В этом «ледниковом застое» страна продолжала как-то существовать — развиваясь «не по спирали, а вкривь и вкось, вразрез, наперерез». При таком «развитии» все слышней становился ропот протеста диссидентов и сочувствовавшей им интеллигенции. И вот, в ситуации «холодной войны» того времени, этим воспользовался американский Конгресс и поставил условие: Америка будет продавать Советскому Союзу зерно только, если станут давать разрешение евреям эмигрировать в Израиль для воссоединения с родственниками (а евреи — все родственники). Это называлось «поправка к конституции США двух конгрессменов Джексона и Ваника». Конечно, об этом не сообщалось в советской прессе, люди узнавали это по «Голосу Америки». Советские правители вынужденно проглотили эту пилюлю — зерно им было нужно больше, чем их евреи. И вот в начале 1970-х годов произошло чудо: впервые за все годы советской власти правительство вынуждено было разрешить эмиграцию — тонкой струйкой потекли на Запад еврейские семьи. К ним присоединялись полуевреи и русские, женатые или замужем за евреями. Эта тонкая ниточка через несколько лет потянула за собой волну эмиграции и стала первым звеном ослабления Советского Союза. И фактически началась утечка мозгов, сказавшаяся потом на еще большем отставании страны во всех областях.
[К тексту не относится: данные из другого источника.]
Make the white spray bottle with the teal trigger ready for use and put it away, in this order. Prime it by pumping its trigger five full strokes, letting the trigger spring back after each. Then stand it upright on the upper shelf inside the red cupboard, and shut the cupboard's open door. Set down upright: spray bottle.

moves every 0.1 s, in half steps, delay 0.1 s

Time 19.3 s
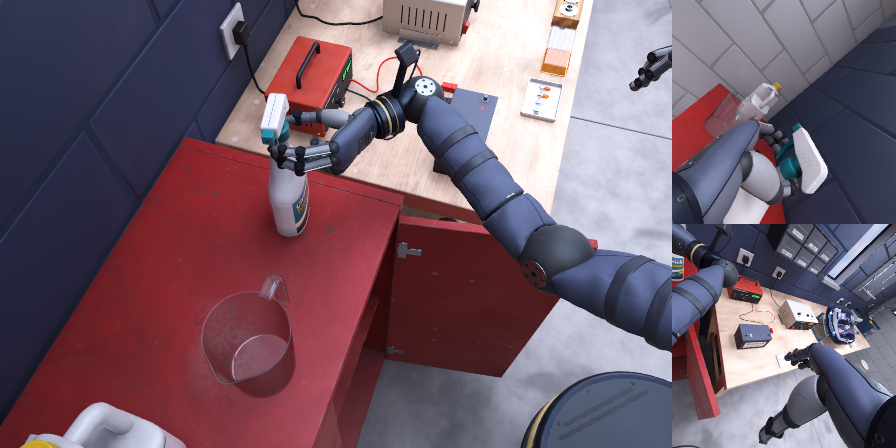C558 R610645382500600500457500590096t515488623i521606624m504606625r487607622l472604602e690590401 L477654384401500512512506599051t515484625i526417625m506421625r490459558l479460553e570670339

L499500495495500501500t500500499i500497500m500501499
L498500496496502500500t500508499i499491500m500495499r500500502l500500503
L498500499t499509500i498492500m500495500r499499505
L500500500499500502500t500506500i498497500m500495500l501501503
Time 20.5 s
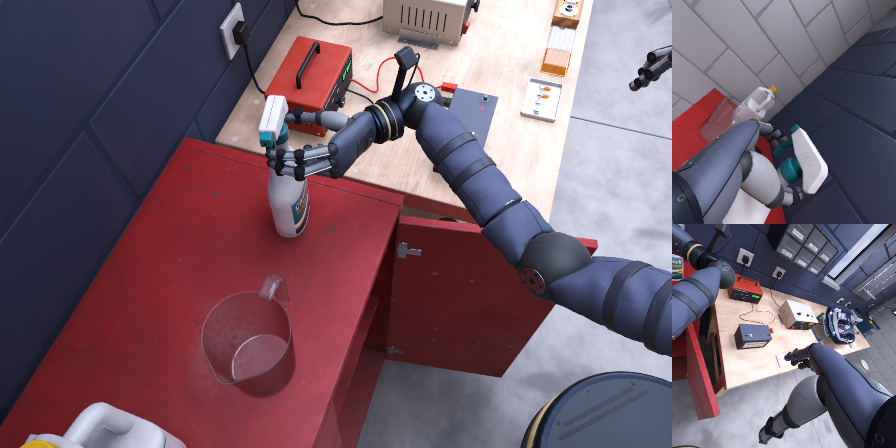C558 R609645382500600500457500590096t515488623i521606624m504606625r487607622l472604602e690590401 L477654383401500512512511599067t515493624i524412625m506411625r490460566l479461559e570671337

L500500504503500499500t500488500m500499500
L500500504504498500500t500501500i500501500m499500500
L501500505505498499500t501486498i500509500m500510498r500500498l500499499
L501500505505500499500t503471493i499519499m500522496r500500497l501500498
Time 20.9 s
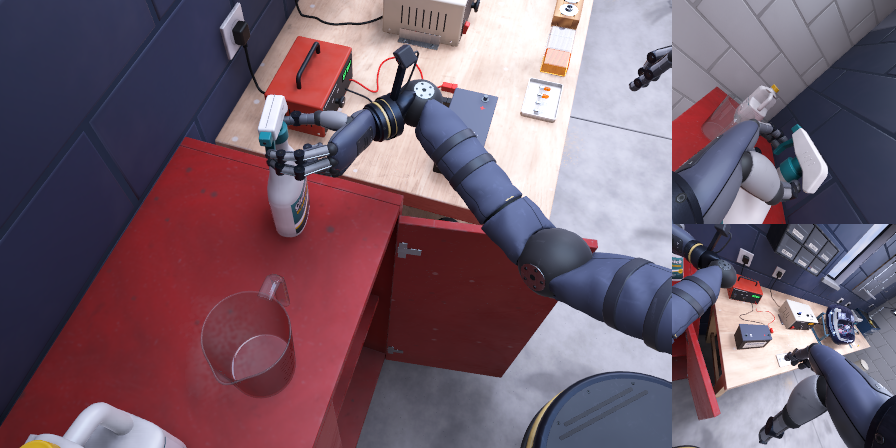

В безрадостной ситуации «ледникового периода» все больше выдвигались вперед бездарные партийные посредственности научной бюрократии. Есть поговорка: «Не так страшен черт, как его малютки». Эти люди были теми «малютками» — они повторяли в миниатюре образец, который давала им партийная верхушка. Как та когорта стариков напускала «ледниковый период» на всю страну, так они напустили «ледник» на советскую науку, замораживали ее до состояния застоя. В научном мире поколениями происходило то, что можно назвать «разбавлением мозгов». Делалось это так: один бездарный партийный директор института брал на работу другого такого же бездарного, но обязательно партийного ученого, а тот приводил с собой еще двоих таких же. И это росло в геометрической прогрессии. Тысячи партийных карьеристов засели в кабинеты директоров институтов и заведующих лабораториями. Выросшие в полном подчинении партийной дисциплине, они с энтузиазмом выполняли два главных указания партии: не допустить на ведущие научные позиции беспартийных ученых и не принимать на научные должности евреев. Ценность научного работника не имела для них никакого значения.
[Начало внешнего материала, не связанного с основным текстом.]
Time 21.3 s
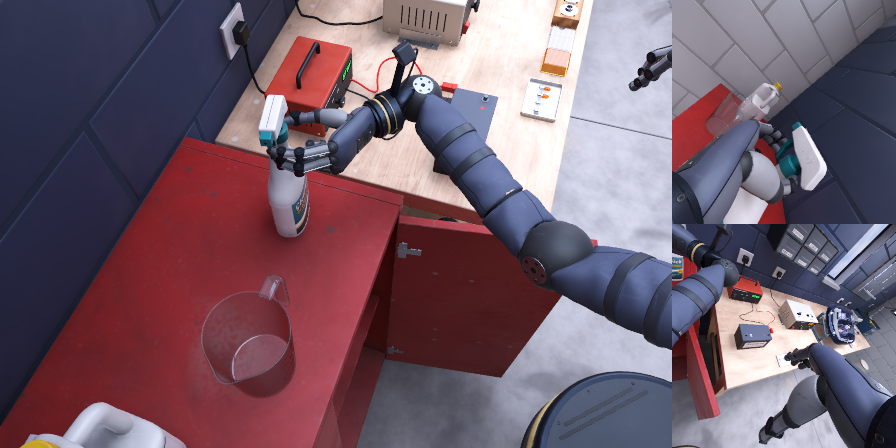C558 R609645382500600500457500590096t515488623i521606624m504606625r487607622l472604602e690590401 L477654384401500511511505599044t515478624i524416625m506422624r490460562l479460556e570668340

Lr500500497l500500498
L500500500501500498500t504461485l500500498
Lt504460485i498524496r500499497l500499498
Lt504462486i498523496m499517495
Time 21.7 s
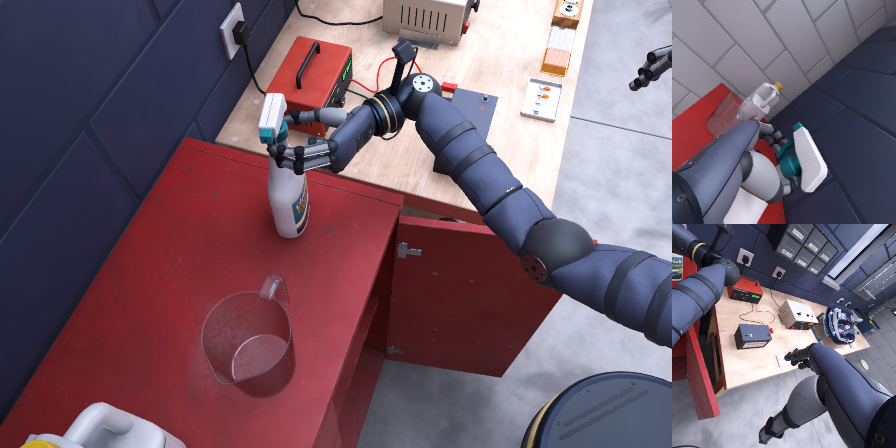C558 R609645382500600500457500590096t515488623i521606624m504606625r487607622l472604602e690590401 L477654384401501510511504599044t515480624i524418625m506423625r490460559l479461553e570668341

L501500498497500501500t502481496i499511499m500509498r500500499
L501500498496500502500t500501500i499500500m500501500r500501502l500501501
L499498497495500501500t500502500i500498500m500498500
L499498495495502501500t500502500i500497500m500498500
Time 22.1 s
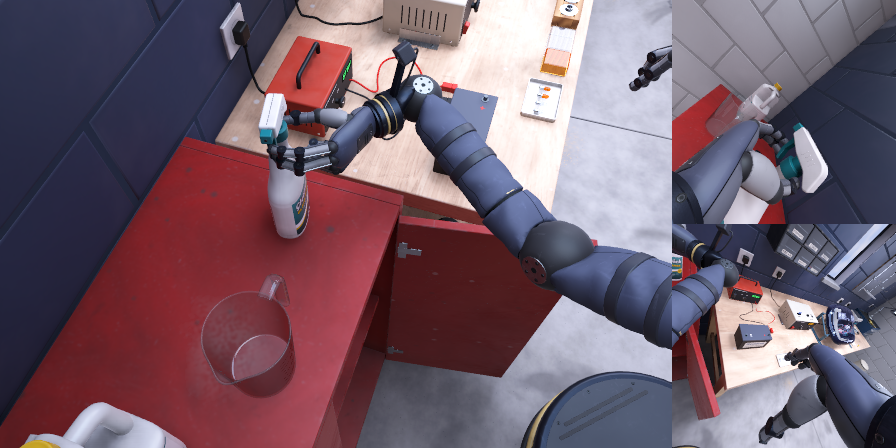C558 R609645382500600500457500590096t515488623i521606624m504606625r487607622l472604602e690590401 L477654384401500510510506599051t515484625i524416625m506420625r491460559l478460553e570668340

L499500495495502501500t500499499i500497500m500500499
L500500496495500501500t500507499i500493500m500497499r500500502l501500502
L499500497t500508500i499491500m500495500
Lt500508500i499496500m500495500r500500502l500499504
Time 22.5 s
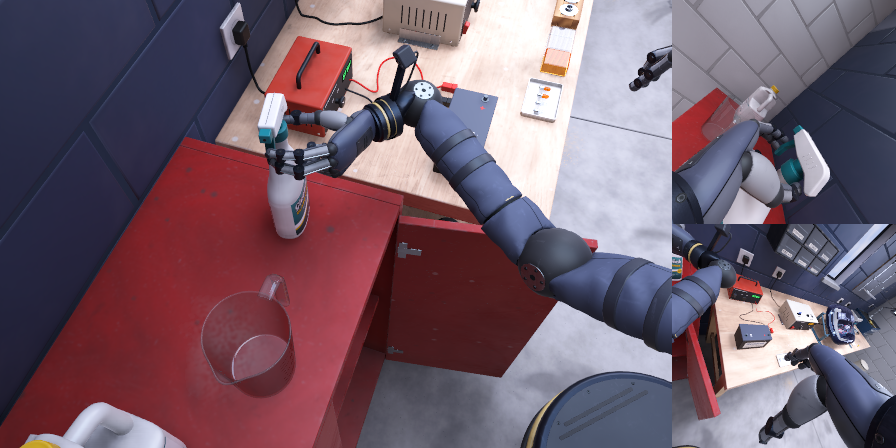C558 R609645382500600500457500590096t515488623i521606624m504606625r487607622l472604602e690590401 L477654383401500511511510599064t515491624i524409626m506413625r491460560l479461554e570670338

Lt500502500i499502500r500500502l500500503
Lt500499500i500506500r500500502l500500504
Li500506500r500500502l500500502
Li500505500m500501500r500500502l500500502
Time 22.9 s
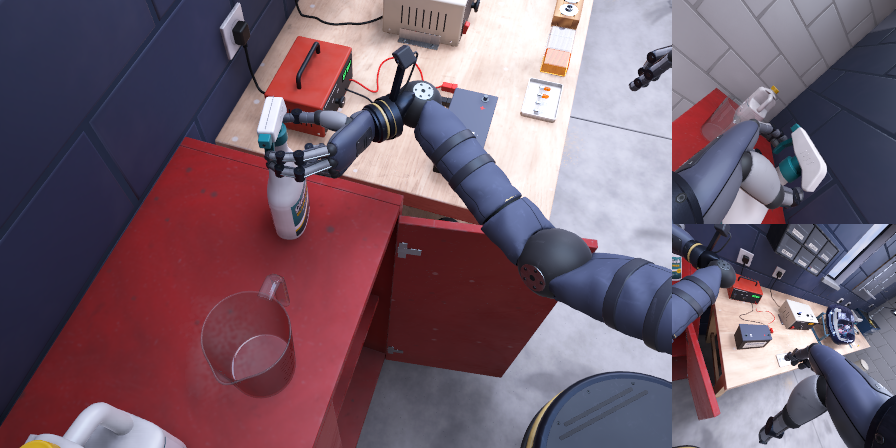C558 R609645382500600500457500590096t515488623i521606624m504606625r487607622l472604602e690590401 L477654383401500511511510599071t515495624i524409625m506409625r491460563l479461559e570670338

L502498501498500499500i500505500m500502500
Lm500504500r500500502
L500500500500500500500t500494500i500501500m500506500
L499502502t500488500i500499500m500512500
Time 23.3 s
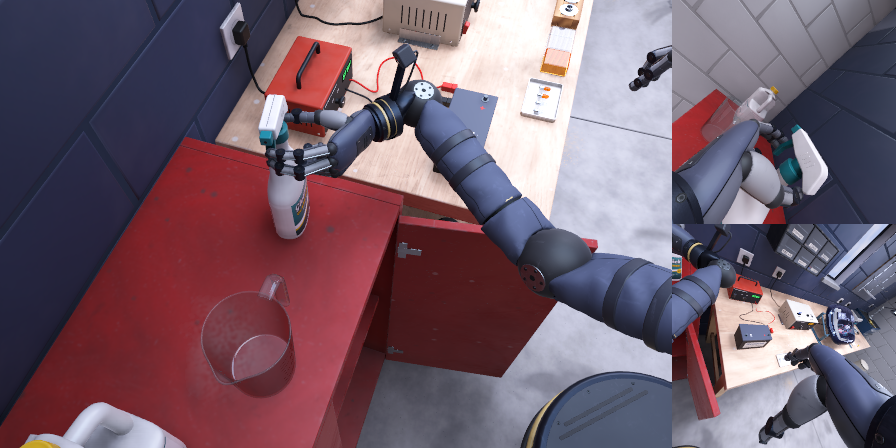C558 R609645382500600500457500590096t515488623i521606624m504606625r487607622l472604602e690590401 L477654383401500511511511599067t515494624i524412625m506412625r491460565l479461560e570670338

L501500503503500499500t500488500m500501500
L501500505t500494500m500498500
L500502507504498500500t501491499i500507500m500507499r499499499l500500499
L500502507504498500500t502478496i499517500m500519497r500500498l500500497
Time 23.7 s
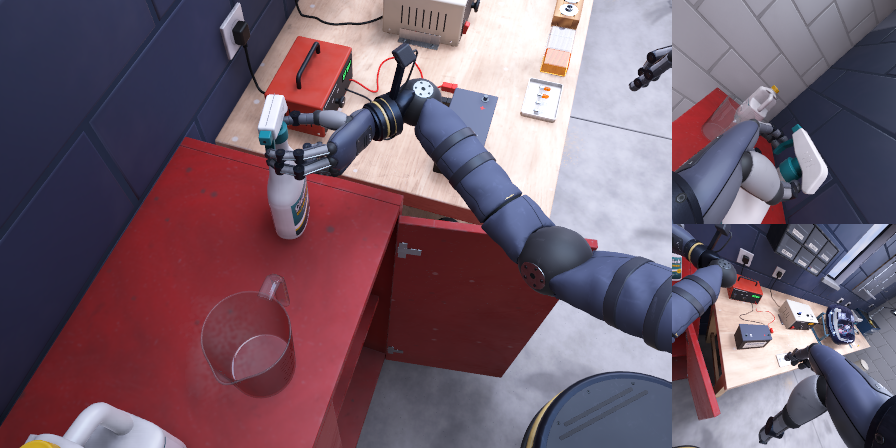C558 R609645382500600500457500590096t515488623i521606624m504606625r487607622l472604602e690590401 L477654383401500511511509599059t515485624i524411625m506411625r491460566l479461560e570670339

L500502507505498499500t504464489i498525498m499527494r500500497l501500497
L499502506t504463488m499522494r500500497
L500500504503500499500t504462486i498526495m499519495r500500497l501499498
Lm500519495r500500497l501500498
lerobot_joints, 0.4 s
Россия никогда не была скудна яркими талантами, но многим из них не давали ходу те партийные бюрократы от науки. К защитам диссертаций стали стремиться только из-за материального стимула, как бедные женихи стремятся к богатой невесте. Но так же как из многих женихов богатая невеста выбирает себе только одного, так большинство соискателей не всегда могли защищать диссертации и получить высокооплачиваемые должности. За этим следила когорта руководителей научных учреждений. Их можно точно охарактеризовать строками Лермонтова:

К добру и злу постыдно равнодушны, В начале поприща мы вянем без борьбы, Перед опасностью позорно малодушны И перед властию — презренные рабы.

Когда я защитил докторскую диссертацию и стал искать самостоятельную научную работу, мне пришлось проходить-пробиваться через толстую прослойку научных карьеристов.

 

Первый срыв

Меня вызвал к себе новый директор Института имени Склифосовского Борис Комаров. Мы с ним учились на одном курсе, друзьями не были, но относились друг к другу с симпатией. В студенческие годы он вступил в партию, это помогло ему быстро продвинуться, хотя как хирург особых достижений он не имел. Узнав, что его сделали директором самого большого института, я не удивился — таких примеров было много.

На этот раз он разговаривал со мной по-приятельски, но слегка покровительственно:

— Я слышал, ты защитил докторскую. Какие у тебя планы?

— Думаю искать работу.

— Работа есть, — протянул он загадочно, — покажи паспорт; он у тебя с собой?

Я понял: «проверка документа» была нужна ему, чтобы убедиться в моем «пятом пункте» — национальности. Прочтя в паспорте «русский», он успокоенно вернул его мне и тогда продолжил:

— Подавай заявление на должность директора клиники травматологии и ортопедии в моем институте. Согласен?

— Борис, спасибо! Конечно, согласен и даже просто счастлив.

Непосредственная моя реакция будущему боссу понравилась — с высоты своей позиции он смог произвести эффект на однокурсника.

— Твоя должность будет называться главный ортопед-травматолог Москвы.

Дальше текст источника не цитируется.